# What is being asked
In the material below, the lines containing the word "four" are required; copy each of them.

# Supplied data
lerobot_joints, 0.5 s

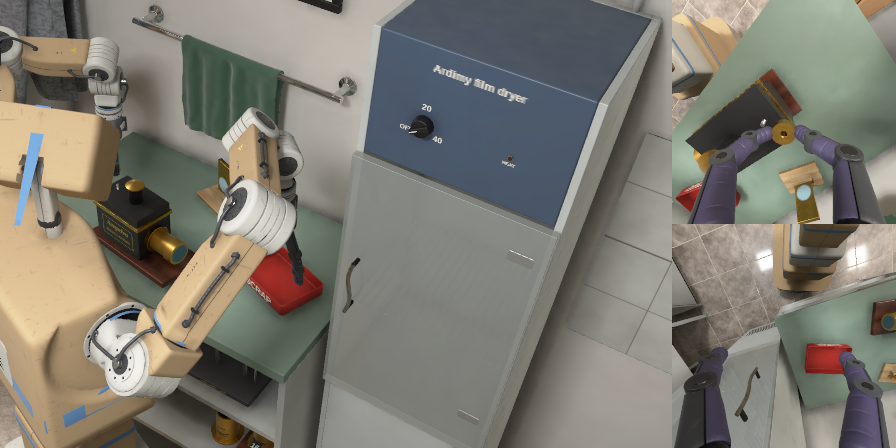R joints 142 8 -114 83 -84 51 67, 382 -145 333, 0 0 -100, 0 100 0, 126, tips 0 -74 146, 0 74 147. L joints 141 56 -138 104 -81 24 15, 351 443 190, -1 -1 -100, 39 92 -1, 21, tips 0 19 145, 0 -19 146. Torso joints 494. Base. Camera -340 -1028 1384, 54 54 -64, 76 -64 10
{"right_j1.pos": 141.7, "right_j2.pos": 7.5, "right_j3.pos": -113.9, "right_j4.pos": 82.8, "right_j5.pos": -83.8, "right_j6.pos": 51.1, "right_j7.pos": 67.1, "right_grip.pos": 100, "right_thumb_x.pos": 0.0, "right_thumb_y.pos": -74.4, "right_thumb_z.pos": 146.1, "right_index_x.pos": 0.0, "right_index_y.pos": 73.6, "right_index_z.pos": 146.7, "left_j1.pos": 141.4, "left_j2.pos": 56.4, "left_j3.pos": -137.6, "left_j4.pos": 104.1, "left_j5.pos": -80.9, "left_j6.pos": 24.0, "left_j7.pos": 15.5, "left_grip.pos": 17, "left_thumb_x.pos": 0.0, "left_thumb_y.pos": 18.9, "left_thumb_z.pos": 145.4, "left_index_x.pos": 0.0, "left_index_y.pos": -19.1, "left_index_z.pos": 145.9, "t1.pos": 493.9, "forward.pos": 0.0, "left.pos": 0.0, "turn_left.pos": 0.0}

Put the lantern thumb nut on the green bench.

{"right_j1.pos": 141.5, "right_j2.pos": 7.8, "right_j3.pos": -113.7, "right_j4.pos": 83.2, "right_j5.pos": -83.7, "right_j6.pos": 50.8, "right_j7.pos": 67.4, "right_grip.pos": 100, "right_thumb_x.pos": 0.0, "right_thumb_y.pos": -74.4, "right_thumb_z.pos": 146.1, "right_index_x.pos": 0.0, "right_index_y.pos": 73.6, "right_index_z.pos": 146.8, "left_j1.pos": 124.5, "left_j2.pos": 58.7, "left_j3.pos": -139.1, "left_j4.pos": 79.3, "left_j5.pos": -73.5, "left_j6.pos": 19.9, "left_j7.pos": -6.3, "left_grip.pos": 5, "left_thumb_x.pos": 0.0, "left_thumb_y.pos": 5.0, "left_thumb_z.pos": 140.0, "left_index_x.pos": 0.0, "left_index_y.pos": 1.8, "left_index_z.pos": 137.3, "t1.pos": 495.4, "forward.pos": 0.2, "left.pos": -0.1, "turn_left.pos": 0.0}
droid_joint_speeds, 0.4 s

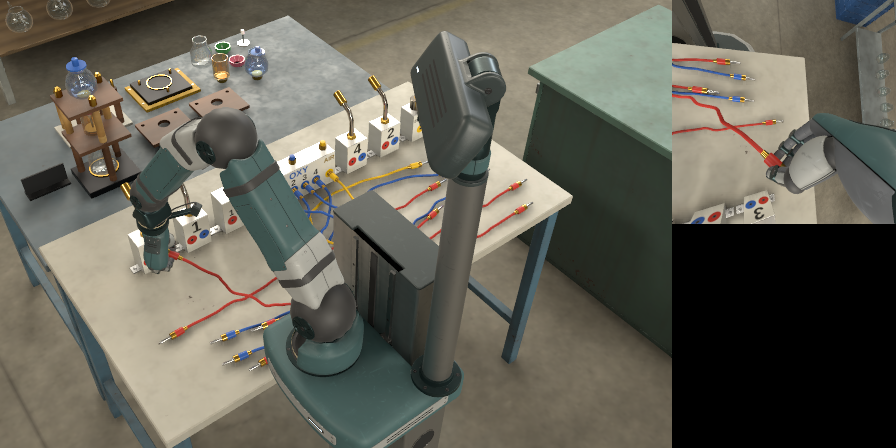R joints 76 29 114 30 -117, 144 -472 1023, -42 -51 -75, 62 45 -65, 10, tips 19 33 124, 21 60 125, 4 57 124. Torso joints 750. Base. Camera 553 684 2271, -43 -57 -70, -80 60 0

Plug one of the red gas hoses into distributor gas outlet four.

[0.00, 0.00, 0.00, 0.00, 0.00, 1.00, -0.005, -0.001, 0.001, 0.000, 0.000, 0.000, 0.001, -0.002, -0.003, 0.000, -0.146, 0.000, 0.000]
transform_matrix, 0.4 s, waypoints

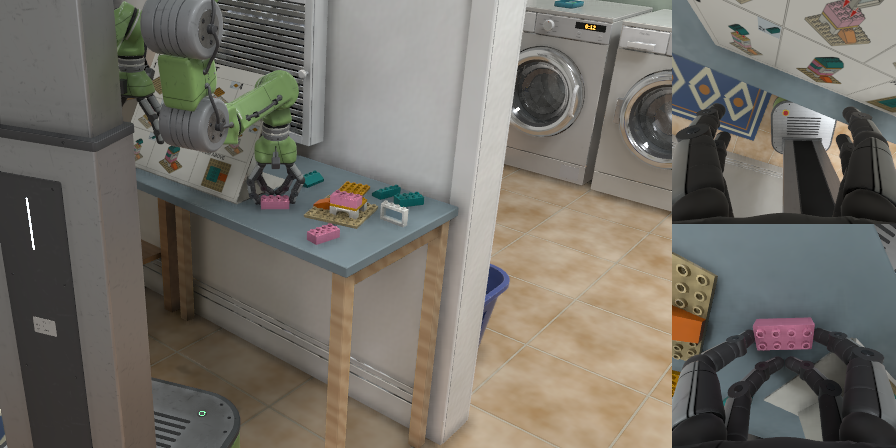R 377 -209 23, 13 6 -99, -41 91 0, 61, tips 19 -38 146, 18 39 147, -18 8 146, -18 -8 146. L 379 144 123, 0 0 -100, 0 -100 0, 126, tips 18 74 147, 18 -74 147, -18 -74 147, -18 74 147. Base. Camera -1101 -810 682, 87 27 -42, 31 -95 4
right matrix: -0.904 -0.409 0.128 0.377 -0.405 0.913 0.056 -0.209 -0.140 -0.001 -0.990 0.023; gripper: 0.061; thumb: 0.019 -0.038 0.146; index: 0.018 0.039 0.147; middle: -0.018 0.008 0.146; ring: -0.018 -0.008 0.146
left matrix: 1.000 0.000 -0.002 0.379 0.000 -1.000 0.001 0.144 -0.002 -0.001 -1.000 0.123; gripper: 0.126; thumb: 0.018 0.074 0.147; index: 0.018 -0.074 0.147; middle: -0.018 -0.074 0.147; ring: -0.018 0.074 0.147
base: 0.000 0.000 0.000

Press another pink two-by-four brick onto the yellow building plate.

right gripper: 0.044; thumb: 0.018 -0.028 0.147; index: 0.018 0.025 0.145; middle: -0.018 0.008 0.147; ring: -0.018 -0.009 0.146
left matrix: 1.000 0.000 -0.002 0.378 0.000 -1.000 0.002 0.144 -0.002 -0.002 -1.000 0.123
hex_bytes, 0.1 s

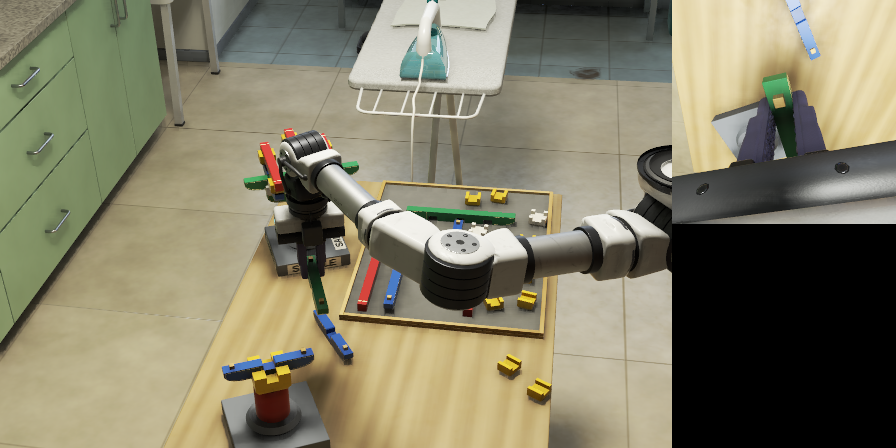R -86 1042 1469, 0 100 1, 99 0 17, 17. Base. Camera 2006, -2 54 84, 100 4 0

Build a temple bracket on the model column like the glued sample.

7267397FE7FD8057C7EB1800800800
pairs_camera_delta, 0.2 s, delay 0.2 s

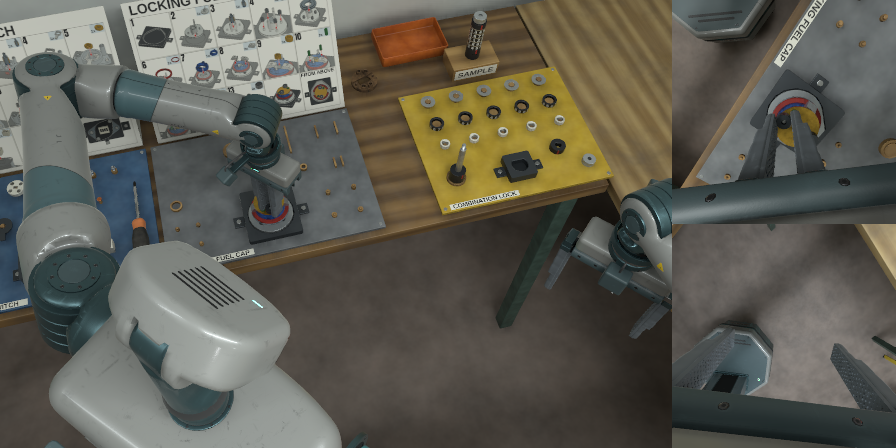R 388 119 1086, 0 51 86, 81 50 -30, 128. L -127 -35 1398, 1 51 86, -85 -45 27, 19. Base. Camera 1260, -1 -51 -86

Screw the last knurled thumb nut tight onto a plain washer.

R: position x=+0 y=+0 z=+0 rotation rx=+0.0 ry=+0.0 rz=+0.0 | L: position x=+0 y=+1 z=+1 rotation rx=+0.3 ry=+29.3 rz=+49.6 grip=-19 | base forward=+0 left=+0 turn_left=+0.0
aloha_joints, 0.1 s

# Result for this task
Plug one of the red gas hoses into distributor gas outlet four.
Press another pink two-by-four brick onto the yellow building plate.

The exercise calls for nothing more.